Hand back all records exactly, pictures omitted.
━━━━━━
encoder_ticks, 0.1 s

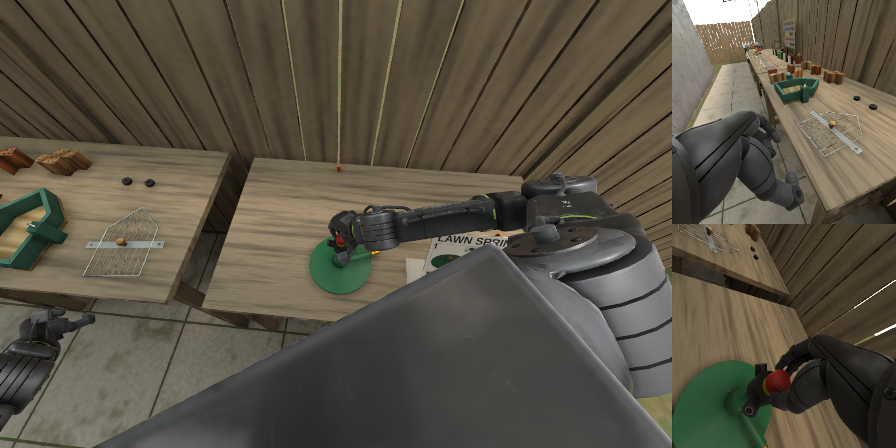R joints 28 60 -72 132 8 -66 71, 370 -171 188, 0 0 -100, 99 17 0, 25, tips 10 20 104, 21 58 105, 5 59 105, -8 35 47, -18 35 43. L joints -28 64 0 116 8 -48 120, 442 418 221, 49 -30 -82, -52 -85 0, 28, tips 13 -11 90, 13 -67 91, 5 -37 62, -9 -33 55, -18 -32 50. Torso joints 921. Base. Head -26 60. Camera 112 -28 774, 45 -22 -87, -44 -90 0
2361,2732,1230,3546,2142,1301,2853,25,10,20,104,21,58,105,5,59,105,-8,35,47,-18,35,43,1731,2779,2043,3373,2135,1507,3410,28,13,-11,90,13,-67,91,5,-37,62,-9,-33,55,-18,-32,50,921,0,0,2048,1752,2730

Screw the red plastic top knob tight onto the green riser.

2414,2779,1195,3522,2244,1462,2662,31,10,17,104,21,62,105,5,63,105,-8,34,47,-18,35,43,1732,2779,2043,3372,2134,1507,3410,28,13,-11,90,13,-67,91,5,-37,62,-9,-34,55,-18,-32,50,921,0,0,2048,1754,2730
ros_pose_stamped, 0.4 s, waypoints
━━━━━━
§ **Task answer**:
encoder_ticks, 0.1 s

R joints 28 60 -72 132 8 -66 71, 370 -171 188, 0 0 -100, 99 17 0, 25, tips 10 20 104, 21 58 105, 5 59 105, -8 35 47, -18 35 43. L joints -28 64 0 116 8 -48 120, 442 418 221, 49 -30 -82, -52 -85 0, 28, tips 13 -11 90, 13 -67 91, 5 -37 62, -9 -33 55, -18 -32 50. Torso joints 921. Base. Head -26 60. Camera 112 -28 774, 45 -22 -87, -44 -90 0
2361,2732,1230,3546,2142,1301,2853,25,10,20,104,21,58,105,5,59,105,-8,35,47,-18,35,43,1731,2779,2043,3373,2135,1507,3410,28,13,-11,90,13,-67,91,5,-37,62,-9,-33,55,-18,-32,50,921,0,0,2048,1752,2730

Screw the red plastic top knob tight onto the green riser.

2414,2779,1195,3522,2244,1462,2662,31,10,17,104,21,62,105,5,63,105,-8,34,47,-18,35,43,1732,2779,2043,3372,2134,1507,3410,28,13,-11,90,13,-67,91,5,-37,62,-9,-34,55,-18,-32,50,921,0,0,2048,1754,2730
ros_pose_stamped, 0.4 s, waypoints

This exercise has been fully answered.